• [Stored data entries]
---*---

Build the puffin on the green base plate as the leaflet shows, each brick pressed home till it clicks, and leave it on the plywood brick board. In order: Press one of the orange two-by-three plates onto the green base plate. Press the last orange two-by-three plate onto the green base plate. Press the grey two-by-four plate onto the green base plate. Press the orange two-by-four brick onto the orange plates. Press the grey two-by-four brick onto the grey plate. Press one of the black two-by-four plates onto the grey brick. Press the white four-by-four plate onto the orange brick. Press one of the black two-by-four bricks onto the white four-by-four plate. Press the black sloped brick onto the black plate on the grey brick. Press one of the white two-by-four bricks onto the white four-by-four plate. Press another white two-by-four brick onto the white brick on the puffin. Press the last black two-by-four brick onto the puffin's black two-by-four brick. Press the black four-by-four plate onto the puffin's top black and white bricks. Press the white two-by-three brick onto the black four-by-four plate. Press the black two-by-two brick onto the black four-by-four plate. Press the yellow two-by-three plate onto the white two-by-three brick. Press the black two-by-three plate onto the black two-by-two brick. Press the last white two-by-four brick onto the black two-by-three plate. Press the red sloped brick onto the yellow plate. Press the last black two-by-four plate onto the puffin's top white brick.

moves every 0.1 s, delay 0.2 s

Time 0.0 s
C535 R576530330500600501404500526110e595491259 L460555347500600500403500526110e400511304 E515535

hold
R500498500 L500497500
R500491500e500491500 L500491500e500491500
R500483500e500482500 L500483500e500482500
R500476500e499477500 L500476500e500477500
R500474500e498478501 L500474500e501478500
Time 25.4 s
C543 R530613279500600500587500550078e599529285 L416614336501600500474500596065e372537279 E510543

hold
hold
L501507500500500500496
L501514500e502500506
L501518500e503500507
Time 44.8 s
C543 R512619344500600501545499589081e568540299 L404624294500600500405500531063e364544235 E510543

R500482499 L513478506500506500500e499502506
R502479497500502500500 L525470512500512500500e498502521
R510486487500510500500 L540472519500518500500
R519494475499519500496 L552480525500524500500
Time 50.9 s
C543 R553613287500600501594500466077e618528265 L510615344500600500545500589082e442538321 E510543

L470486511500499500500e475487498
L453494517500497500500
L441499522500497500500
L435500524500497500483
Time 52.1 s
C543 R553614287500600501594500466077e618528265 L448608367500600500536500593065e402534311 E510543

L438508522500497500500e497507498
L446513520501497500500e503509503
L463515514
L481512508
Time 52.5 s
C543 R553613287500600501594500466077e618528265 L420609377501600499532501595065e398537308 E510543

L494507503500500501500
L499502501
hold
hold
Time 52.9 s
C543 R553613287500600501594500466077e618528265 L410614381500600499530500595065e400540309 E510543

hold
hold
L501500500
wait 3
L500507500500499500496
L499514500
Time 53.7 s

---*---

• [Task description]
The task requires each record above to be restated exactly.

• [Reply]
Build the puffin on the green base plate as the leaflet shows, each brick pressed home till it clicks, and leave it on the plywood brick board. In order: Press one of the orange two-by-three plates onto the green base plate. Press the last orange two-by-three plate onto the green base plate. Press the grey two-by-four plate onto the green base plate. Press the orange two-by-four brick onto the orange plates. Press the grey two-by-four brick onto the grey plate. Press one of the black two-by-four plates onto the grey brick. Press the white four-by-four plate onto the orange brick. Press one of the black two-by-four bricks onto the white four-by-four plate. Press the black sloped brick onto the black plate on the grey brick. Press one of the white two-by-four bricks onto the white four-by-four plate. Press another white two-by-four brick onto the white brick on the puffin. Press the last black two-by-four brick onto the puffin's black two-by-four brick. Press the black four-by-four plate onto the puffin's top black and white bricks. Press the white two-by-three brick onto the black four-by-four plate. Press the black two-by-two brick onto the black four-by-four plate. Press the yellow two-by-three plate onto the white two-by-three brick. Press the black two-by-three plate onto the black two-by-two brick. Press the last white two-by-four brick onto the black two-by-three plate. Press the red sloped brick onto the yellow plate. Press the last black two-by-four plate onto the puffin's top white brick.

moves every 0.1 s, delay 0.2 s

Time 0.0 s
C535 R576530330500600501404500526110e595491259 L460555347500600500403500526110e400511304 E515535

hold
R500498500 L500497500
R500491500e500491500 L500491500e500491500
R500483500e500482500 L500483500e500482500
R500476500e499477500 L500476500e500477500
R500474500e498478501 L500474500e501478500
Time 25.4 s
C543 R530613279500600500587500550078e599529285 L416614336501600500474500596065e372537279 E510543

hold
hold
L501507500500500500496
L501514500e502500506
L501518500e503500507
Time 44.8 s
C543 R512619344500600501545499589081e568540299 L404624294500600500405500531063e364544235 E510543

R500482499 L513478506500506500500e499502506
R502479497500502500500 L525470512500512500500e498502521
R510486487500510500500 L540472519500518500500
R519494475499519500496 L552480525500524500500
Time 50.9 s
C543 R553613287500600501594500466077e618528265 L510615344500600500545500589082e442538321 E510543

L470486511500499500500e475487498
L453494517500497500500
L441499522500497500500
L435500524500497500483
Time 52.1 s
C543 R553614287500600501594500466077e618528265 L448608367500600500536500593065e402534311 E510543

L438508522500497500500e497507498
L446513520501497500500e503509503
L463515514
L481512508
Time 52.5 s
C543 R553613287500600501594500466077e618528265 L420609377501600499532501595065e398537308 E510543

L494507503500500501500
L499502501
hold
hold
Time 52.9 s
C543 R553613287500600501594500466077e618528265 L410614381500600499530500595065e400540309 E510543

hold
hold
L501500500
wait 3
L500507500500499500496
L499514500
Time 53.7 s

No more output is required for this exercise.